Location: Harry K. Dupree Stuttgart National Aquaculture Research Cntr
Project Number: 6028-31630-009-003-R
Project Type: Reimbursable Cooperative Agreement
Start Date: Oct 1, 2019
End Date: Jul 31, 2021
Objective:
Objective 1: Produce catfish Interleukin-22 gene (cfIL-22) fusion protein variants using a plant-based expression platform and develop assays for establishing protein activity.

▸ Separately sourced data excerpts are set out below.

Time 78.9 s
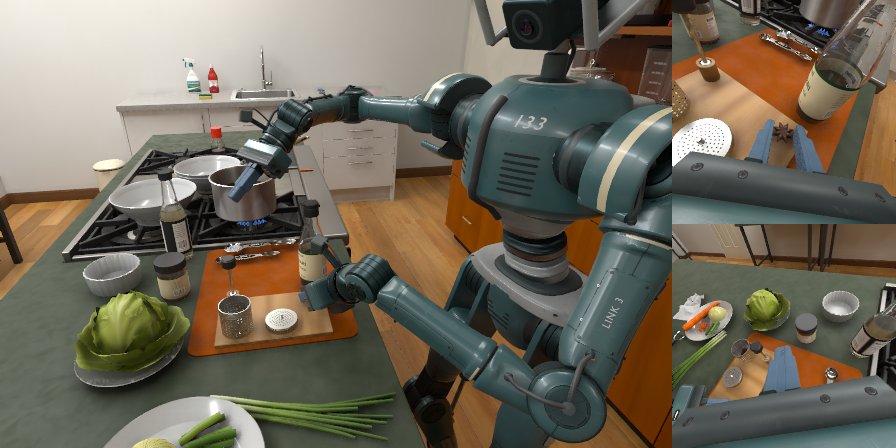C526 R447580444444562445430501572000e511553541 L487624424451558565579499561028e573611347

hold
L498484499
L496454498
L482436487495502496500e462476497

Objective 2: To characterize the in vitro activity of cfIL-22 using catfish primary cells from the gill and skin. Objective 3: Evaluate the ability of the cfIL-22 as a therapeutant to protect catfish in two disease challenge models.
Approach:
Approach for Objective 1: To establish the bioactivity of recombinant catfish IL-22 constructs. Previously developed constructs for cfIL-22 and cfIL-22:protein tag fusions will be used in the study. These IL-22 constructs will be expressed in a plant-based vector and tested for activity as it is not known a priori the impacts of fusion tags on protein expression or function. Bioassays will be performed in established fish cell line channel catfish ovary fibroblasts. Approach for Objective 2: To establish the function of cfIL-22 in gill and skin primary cells. In mammalian systems, IL-22 has been shown to have activity in expression and secretion of antimicrobial peptides (AMPs); expression and secretion of tissue repair proteins (TRPs); and activation of the Signal Transducer and Activator of Transcription 3 (STAT3) cell signaling pathway. Thus we will examine activity of cfIL-22 on AMPs, TRPS and STAT3 using fish gill and skin primary cells and methods generated in Objective 1. Approach for Objective 3: To examine cfIL-22 construct in a diseased animal model as potential therapeutant. An Ichthyophthirius multifiliis challenge will be performed to establish cfIL-22 activity in active wound healing. A second disease challenge will be performed using Flavobacterium columnare to test the antimicrobial activity of cfIL-22. The cfIL-22 construct will be administered at times throughout the challenge deemed most beneficial. In both challenges, mucosal tissues will be sampled over time-course of infection with and without cfIL-22 treatment and RNA sequencing performed to evaluate activation or suppression of gene networks and pathways important with cfIL-22 stimulation.